A Trial to Investigate the Dose-linearity of BioChaperone® Combo 75/25 and the Safety at Three Different Doses in Subjects With Type 2 Diabetes

Status:
Completed

Trial end date:
2017-12-21

Target enrollment:
0

Participant gender:
All

Summary

This is a bicentric, double-blinded, randomised, four-period crossover phase 1 trial, using automated 30-hour euglycemic clamp in subjects with type 2 diabetes mellitus.

Phase:

Phase 1

Accepts Healthy Volunteers?

Details

Lead Sponsor:

Adocia

Treatments:

Biphasic Insulins
Insulin Lispro
Insulin, Isophane

Criteria

Inclusion Criteria:

- Male or female subject aged 18-70 years (both inclusive)

- Type 2 diabetes mellitus (as diagnosed clinically) for ≥ 12 months

- HbA1c level between 6.5% and 9.0 % (both inclusive)

- Body mass index between 20.0 and 40.0 kg/m2 (both inclusive)

- Body weight <= 125.0 kg at the screening visit

- Insulin-treated subjects. Total insulin dose of <= 1.2 (I)U/kg/day

Exclusion Criteria:

- Type 1 diabetes mellitus

- Known or suspected hypersensitivity to IMP(s) or related products

- Previous participation in this trial. Participation is defined as randomised.
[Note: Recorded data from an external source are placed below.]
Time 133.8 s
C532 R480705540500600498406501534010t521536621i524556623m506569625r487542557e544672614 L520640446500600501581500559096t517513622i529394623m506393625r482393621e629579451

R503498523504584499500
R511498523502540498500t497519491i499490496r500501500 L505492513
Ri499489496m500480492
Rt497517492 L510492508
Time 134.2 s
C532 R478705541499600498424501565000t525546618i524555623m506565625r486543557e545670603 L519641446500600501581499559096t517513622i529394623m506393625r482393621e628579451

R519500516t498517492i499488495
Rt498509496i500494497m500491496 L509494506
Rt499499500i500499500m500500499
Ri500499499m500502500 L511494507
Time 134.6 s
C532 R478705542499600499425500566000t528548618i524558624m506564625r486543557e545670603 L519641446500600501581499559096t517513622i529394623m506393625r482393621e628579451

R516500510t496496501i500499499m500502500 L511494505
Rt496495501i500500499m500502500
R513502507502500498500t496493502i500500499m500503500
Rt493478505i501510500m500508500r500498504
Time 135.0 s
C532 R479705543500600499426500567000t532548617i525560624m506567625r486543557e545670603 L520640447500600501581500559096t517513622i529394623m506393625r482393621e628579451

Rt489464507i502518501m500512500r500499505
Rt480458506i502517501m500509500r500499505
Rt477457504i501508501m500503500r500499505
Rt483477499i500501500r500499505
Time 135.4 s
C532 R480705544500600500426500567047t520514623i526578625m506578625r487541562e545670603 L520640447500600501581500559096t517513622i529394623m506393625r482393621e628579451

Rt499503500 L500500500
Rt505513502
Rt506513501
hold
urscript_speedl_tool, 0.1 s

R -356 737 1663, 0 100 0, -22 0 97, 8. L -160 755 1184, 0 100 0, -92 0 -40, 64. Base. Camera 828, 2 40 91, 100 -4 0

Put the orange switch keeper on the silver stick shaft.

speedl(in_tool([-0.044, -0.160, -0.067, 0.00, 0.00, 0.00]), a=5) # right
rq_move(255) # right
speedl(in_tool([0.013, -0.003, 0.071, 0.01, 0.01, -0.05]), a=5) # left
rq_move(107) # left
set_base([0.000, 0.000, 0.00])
- Receipt of any medicinal product in clinical development within 60 days before
randomisation in this trial.

- Clinically significant abnormal values for haematology, biochemistry, coagulation, or
urinalysis as judged by the Investigator considering the underlying disease.

- Supine blood pressure at screening (after resting for at least 5 min in supine
position) outside the range of 90-160 mmHg systolically or 50-95 mmHg diastolically
(excluding white-coat hypertension; therefore, if a repeated measurement shows values
within the range, the subject can be included in the trial); symptoms of arterial
hypotension and/or a heart rate at rest outside the range of 50-90 beats per minute.
This exclusion criterion also pertains to subjects being on anti-hypertensives.

- Women of child bearing potential not willing to use contraceptive methods.